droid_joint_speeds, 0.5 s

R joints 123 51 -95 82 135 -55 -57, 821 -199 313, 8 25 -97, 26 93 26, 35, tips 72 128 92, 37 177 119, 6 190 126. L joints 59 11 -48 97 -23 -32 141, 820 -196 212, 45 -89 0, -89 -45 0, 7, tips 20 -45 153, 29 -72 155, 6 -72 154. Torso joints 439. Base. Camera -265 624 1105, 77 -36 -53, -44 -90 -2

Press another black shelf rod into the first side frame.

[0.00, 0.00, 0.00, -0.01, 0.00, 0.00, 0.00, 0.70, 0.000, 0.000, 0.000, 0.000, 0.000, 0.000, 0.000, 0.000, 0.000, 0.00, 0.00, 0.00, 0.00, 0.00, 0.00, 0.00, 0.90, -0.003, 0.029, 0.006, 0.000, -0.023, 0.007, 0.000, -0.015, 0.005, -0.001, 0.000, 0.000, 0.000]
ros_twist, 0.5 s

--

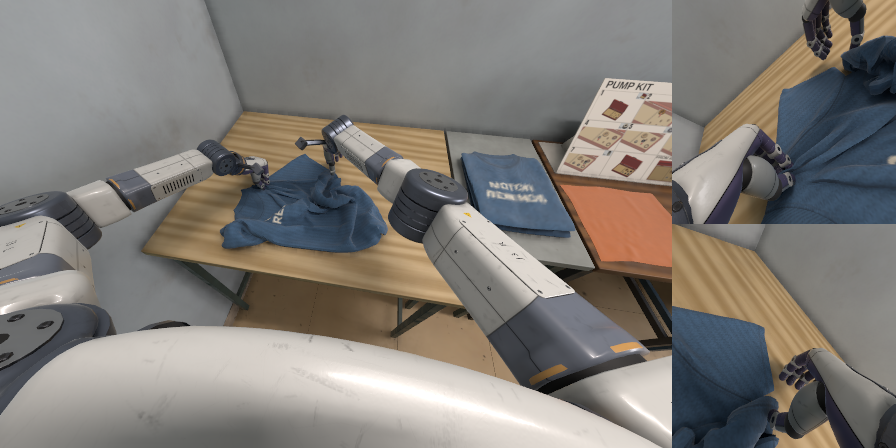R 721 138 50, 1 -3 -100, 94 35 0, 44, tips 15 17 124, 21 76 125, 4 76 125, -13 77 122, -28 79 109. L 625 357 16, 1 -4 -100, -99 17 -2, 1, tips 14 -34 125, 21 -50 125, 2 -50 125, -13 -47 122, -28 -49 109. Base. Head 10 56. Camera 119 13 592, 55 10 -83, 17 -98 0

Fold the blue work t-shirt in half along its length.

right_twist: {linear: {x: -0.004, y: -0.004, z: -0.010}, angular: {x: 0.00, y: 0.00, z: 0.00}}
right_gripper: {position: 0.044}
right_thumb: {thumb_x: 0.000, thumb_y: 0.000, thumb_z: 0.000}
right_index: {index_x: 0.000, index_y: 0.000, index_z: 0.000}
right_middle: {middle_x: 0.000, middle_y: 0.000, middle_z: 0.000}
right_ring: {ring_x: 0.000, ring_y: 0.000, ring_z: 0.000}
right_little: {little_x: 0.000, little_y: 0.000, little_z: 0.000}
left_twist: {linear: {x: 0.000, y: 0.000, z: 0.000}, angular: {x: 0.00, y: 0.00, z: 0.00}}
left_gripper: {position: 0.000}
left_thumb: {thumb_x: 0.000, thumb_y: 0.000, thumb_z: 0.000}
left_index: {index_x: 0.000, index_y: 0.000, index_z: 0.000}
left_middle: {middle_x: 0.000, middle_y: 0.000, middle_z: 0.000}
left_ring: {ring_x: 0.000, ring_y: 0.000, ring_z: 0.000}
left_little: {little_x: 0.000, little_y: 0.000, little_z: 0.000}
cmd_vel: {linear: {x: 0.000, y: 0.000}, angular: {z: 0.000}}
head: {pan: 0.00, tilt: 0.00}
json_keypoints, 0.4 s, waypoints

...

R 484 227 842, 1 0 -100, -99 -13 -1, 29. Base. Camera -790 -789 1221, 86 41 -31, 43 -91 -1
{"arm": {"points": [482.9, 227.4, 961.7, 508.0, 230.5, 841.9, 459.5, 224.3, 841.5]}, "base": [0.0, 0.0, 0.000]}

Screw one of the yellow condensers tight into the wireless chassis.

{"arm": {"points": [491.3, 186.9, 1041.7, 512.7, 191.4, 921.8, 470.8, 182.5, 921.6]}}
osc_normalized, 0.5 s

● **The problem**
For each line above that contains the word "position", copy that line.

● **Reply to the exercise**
right_gripper: {position: 0.044}
left_gripper: {position: 0.000}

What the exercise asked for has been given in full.